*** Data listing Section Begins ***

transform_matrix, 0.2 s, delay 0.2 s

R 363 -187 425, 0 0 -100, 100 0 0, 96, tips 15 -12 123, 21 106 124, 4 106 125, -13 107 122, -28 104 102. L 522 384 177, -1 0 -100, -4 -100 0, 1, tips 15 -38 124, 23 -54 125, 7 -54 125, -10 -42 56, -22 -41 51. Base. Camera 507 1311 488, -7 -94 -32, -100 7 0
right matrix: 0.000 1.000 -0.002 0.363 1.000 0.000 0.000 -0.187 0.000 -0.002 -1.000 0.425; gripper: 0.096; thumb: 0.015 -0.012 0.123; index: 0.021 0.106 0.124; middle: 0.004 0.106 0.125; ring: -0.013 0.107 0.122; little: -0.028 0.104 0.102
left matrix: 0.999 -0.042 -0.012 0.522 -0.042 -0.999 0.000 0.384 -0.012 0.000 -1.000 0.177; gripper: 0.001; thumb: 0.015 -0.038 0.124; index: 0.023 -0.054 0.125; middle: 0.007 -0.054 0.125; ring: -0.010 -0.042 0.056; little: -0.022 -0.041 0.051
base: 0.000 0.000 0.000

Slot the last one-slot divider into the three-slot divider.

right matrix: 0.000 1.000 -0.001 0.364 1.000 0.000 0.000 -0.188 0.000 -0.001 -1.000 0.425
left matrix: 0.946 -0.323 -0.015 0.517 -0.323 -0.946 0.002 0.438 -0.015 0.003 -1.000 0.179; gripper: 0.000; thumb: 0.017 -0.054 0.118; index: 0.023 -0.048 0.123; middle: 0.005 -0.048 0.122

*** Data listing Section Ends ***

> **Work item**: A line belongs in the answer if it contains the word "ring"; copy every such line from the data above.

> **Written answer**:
right matrix: 0.000 1.000 -0.002 0.363 1.000 0.000 0.000 -0.187 0.000 -0.002 -1.000 0.425; gripper: 0.096; thumb: 0.015 -0.012 0.123; index: 0.021 0.106 0.124; middle: 0.004 0.106 0.125; ring: -0.013 0.107 0.122; little: -0.028 0.104 0.102
left matrix: 0.999 -0.042 -0.012 0.522 -0.042 -0.999 0.000 0.384 -0.012 0.000 -1.000 0.177; gripper: 0.001; thumb: 0.015 -0.038 0.124; index: 0.023 -0.054 0.125; middle: 0.007 -0.054 0.125; ring: -0.010 -0.042 0.056; little: -0.022 -0.041 0.051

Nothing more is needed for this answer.